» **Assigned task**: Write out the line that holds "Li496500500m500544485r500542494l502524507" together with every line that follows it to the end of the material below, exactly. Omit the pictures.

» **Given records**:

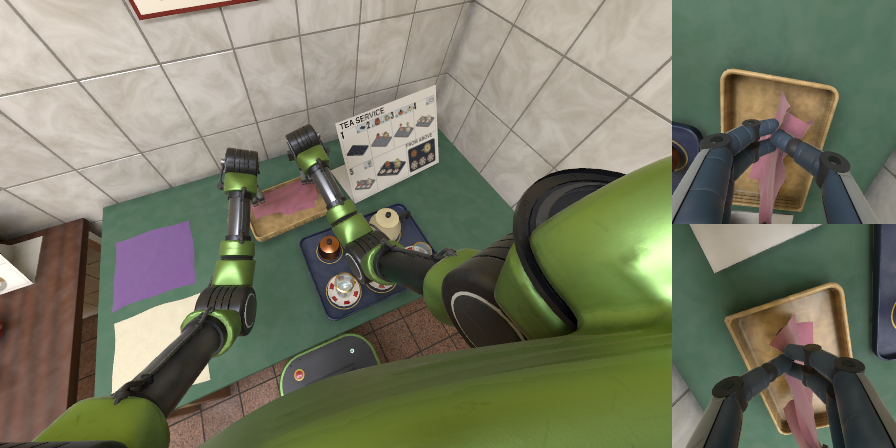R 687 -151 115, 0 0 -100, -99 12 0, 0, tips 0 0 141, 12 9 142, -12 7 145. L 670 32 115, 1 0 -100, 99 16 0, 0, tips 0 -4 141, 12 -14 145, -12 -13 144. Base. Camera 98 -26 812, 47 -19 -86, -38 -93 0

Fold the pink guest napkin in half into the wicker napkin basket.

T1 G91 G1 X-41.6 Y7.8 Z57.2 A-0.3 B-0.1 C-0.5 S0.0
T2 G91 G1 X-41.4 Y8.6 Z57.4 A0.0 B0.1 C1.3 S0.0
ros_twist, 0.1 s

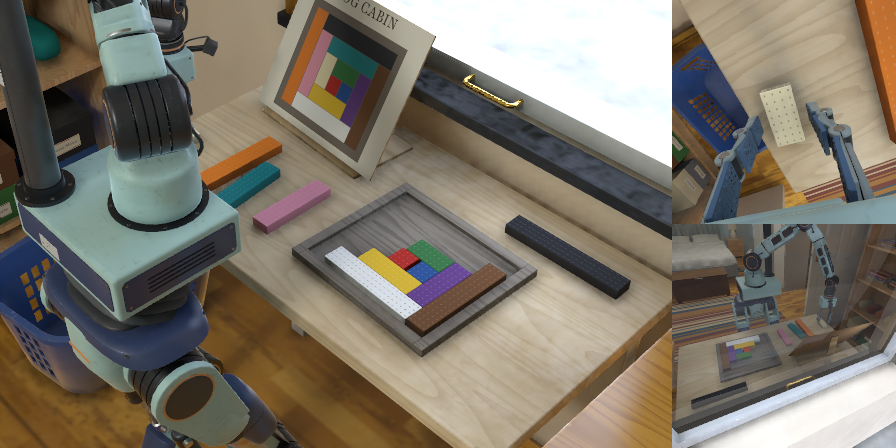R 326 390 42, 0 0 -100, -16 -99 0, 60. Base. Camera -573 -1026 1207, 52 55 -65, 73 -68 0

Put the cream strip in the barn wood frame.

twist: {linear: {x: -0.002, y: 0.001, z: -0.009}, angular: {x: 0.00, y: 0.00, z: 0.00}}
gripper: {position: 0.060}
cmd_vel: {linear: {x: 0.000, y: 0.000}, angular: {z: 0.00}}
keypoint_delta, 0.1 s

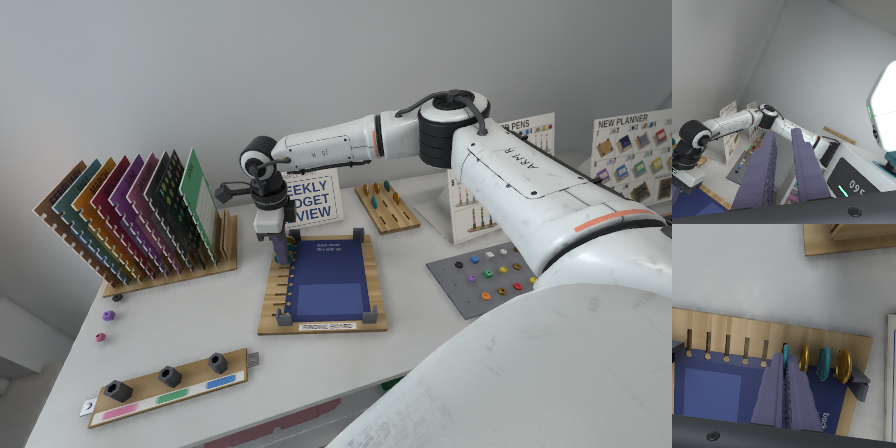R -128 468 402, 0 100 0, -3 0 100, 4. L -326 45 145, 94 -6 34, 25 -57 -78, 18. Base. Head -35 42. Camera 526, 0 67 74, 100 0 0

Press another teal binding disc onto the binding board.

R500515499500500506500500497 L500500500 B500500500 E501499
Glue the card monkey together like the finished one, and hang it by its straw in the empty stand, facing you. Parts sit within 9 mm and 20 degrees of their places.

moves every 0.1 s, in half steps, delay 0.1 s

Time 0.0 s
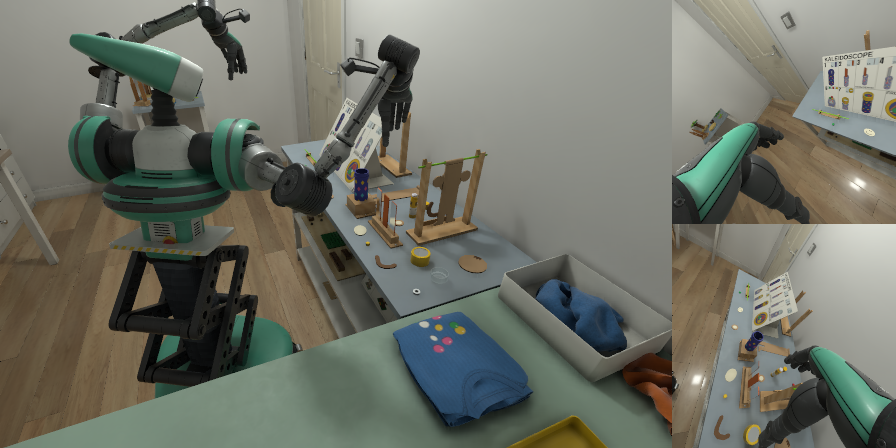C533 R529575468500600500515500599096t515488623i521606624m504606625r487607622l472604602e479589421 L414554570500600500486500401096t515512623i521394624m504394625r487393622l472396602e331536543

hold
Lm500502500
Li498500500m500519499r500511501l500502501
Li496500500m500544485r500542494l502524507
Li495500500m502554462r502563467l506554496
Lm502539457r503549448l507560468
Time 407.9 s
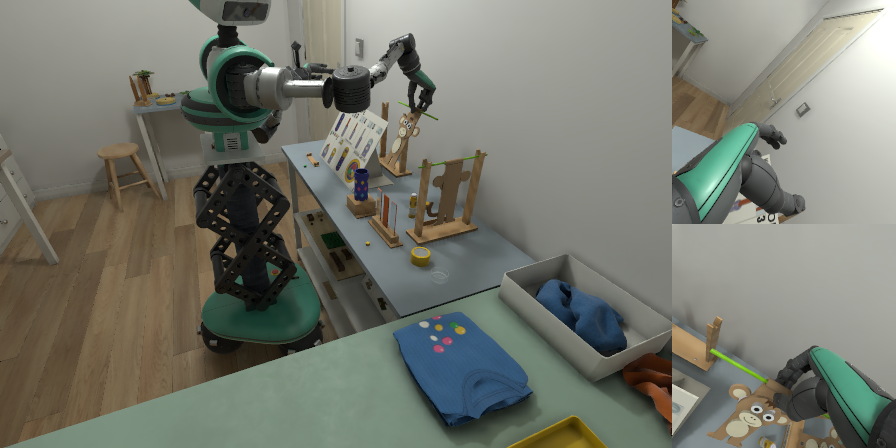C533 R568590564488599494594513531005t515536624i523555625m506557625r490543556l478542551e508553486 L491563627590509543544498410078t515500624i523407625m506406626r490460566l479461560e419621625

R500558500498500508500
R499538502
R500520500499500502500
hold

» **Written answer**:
Li496500500m500544485r500542494l502524507
Li495500500m502554462r502563467l506554496
Lm502539457r503549448l507560468
Time 407.9 s
C533 R568590564488599494594513531005t515536624i523555625m506557625r490543556l478542551e508553486 L491563627590509543544498410078t515500624i523407625m506406626r490460566l479461560e419621625

R500558500498500508500
R499538502
R500520500499500502500
hold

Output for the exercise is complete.